CHAPTER 58

ARYAN

Something’s wrong. The thought doesn’t arrive slowly. It doesn’t build or give me time to question it. It lands—sharp, immediate—the second the second honk fades into silence and nothing follows.

This is our thing.

Two honks. She comes down. Usually with an eye roll. Sometimes with a comment about how I lack patience. Always with that small, reluctant smile she pretends isn’t there.

It’s stupid. Insignificant to anyone else. But it’s ours. And she didn’t come. I wait a second longer than I should.

My fingers tighten slightly around the steering wheel. Maybe she’s tying her hair. Maybe she’s looking for something.

No.

Something twists low in my gut, cold and certain.
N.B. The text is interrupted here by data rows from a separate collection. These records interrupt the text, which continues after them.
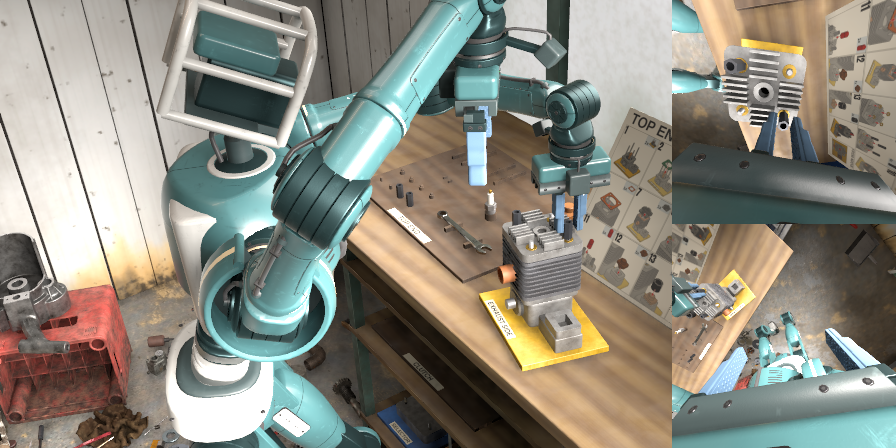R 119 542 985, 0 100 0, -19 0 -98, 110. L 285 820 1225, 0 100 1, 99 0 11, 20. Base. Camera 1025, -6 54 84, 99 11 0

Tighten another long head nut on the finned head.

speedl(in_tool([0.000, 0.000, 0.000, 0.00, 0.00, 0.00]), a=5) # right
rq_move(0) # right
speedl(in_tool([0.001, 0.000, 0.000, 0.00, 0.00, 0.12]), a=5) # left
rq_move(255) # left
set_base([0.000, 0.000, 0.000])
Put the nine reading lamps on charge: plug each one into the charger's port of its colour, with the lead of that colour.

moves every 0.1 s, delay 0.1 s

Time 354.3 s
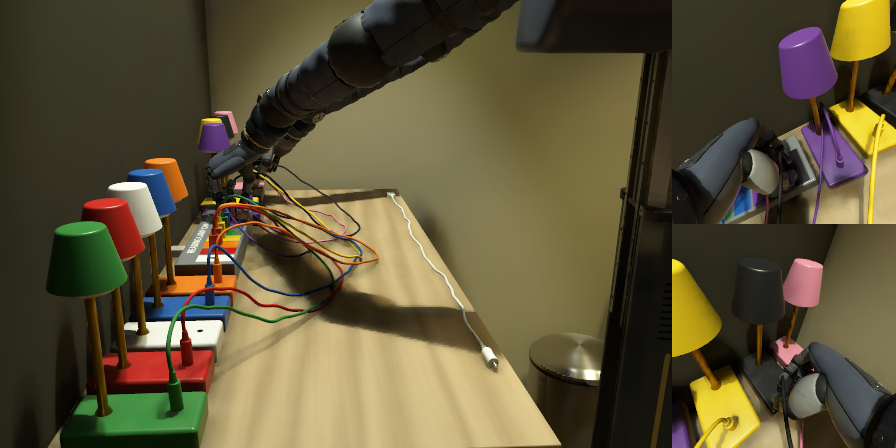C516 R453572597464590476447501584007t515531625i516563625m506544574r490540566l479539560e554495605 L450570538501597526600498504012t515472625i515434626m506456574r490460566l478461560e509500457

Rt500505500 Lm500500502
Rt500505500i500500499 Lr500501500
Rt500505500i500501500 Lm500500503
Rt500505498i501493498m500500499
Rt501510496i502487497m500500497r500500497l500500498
I don’t wait for a third honk. I’m already out of the car before I realize I’ve opened the door, my steps quick, sharp against the pavement as I head toward her building.

Two steps at a time. I don’t even remember climbing them.
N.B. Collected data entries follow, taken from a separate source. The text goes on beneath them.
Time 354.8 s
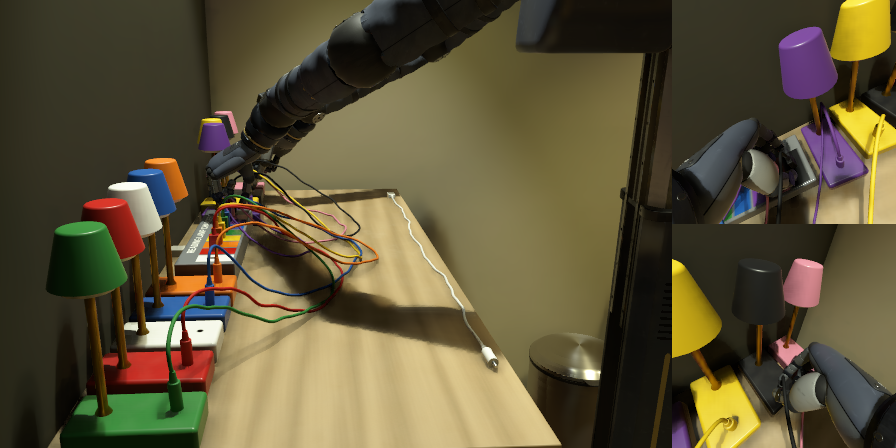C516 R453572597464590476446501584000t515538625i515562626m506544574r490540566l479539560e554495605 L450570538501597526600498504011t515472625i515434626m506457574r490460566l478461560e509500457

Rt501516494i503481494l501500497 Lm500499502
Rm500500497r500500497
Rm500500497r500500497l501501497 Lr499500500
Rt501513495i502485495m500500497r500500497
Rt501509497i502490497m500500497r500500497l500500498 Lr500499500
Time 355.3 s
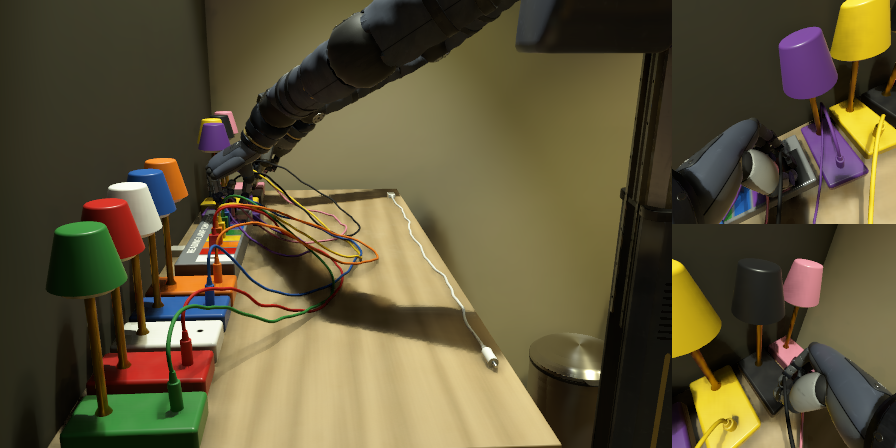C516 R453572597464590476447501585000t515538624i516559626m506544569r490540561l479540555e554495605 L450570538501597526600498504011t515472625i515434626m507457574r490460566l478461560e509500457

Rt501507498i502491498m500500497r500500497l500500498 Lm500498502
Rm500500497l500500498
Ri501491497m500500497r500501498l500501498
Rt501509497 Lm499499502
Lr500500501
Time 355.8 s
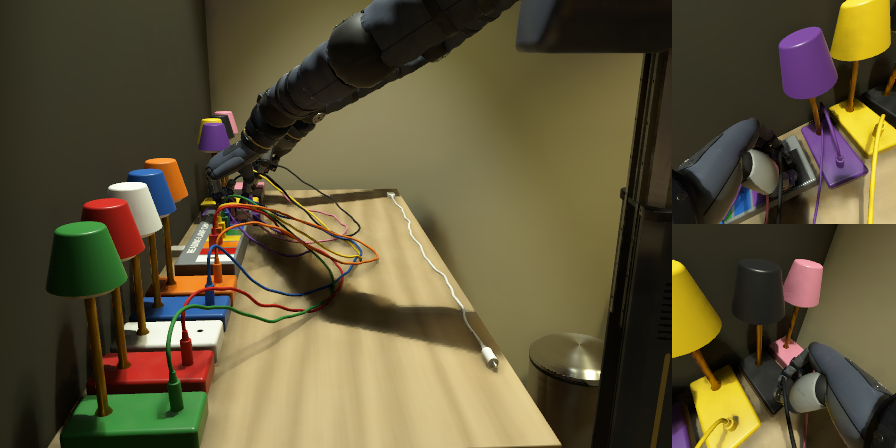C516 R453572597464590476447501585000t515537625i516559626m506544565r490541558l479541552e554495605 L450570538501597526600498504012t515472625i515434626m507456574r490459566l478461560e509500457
Just the sound of my own breath, louder than it should be.

The way my heart has started beating too fast. Too hard. “Ishika!” I call out as I reach her floor, the name tearing out of me before I can control it. Her door is open. Wide open. Everything inside me drops.

No.

No, no, no—

I push it further and step in, my eyes scanning the space too quickly, trying to make sense of something that already feels wrong. “Ishika!”
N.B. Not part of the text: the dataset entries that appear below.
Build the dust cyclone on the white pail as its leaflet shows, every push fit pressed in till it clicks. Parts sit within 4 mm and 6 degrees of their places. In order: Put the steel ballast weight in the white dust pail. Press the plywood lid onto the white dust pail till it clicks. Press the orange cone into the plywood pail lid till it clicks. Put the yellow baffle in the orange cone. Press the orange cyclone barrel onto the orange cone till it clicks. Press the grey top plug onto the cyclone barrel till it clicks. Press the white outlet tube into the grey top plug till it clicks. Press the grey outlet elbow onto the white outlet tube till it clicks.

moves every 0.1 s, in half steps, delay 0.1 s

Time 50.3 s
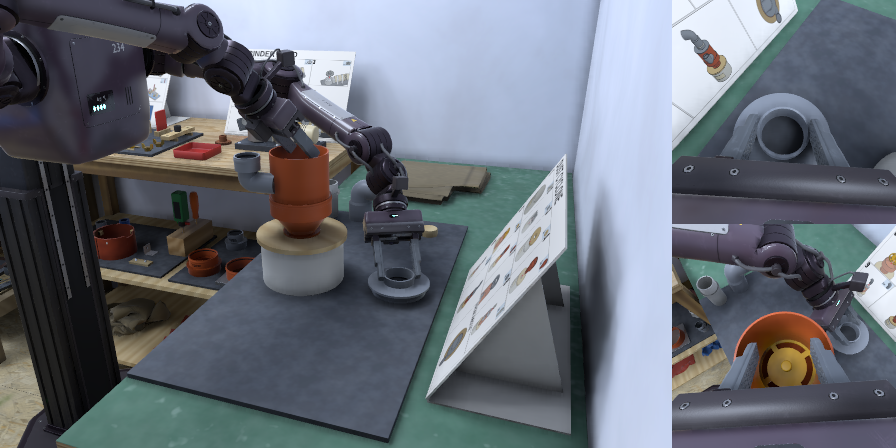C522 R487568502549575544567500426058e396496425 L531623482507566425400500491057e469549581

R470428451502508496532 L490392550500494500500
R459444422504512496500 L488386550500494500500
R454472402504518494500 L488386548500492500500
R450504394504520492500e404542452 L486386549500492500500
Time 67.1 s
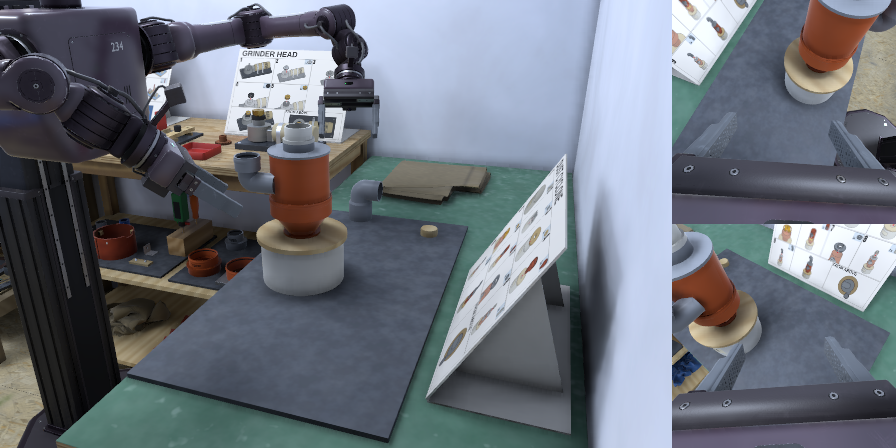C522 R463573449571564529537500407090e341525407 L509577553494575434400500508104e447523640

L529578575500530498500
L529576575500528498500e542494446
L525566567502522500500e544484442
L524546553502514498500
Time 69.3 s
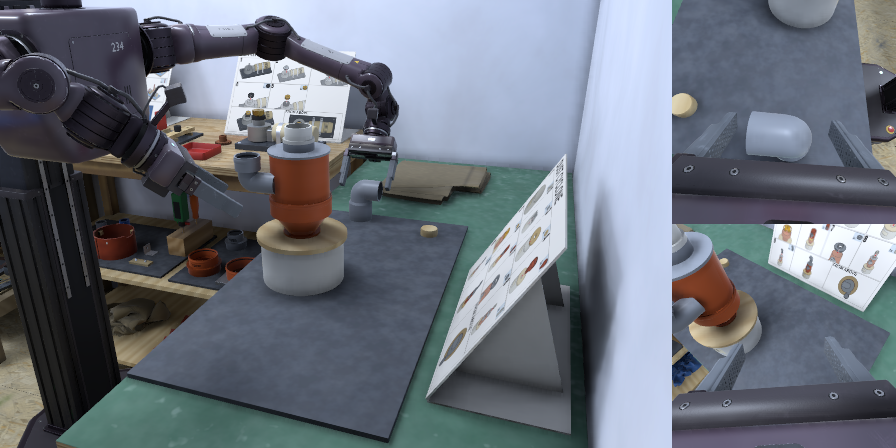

Only silence answers me. The kind that shouldn’t exist here. The kind that presses in from all sides. My chest tightens. I move through the apartment fast, checking rooms without really seeing them. Bedroom. Bathroom. Kitchen. She’s not here. “Shit.”

My voice comes out rough. I stop in the middle of the living room, forcing myself to slow down.

To look properly. To think. Her bag is there.

Her shoes. Everything exactly where it should be if she was…

here. So she didn’t go somewhere on her own.

My gaze catches on something on the dining table.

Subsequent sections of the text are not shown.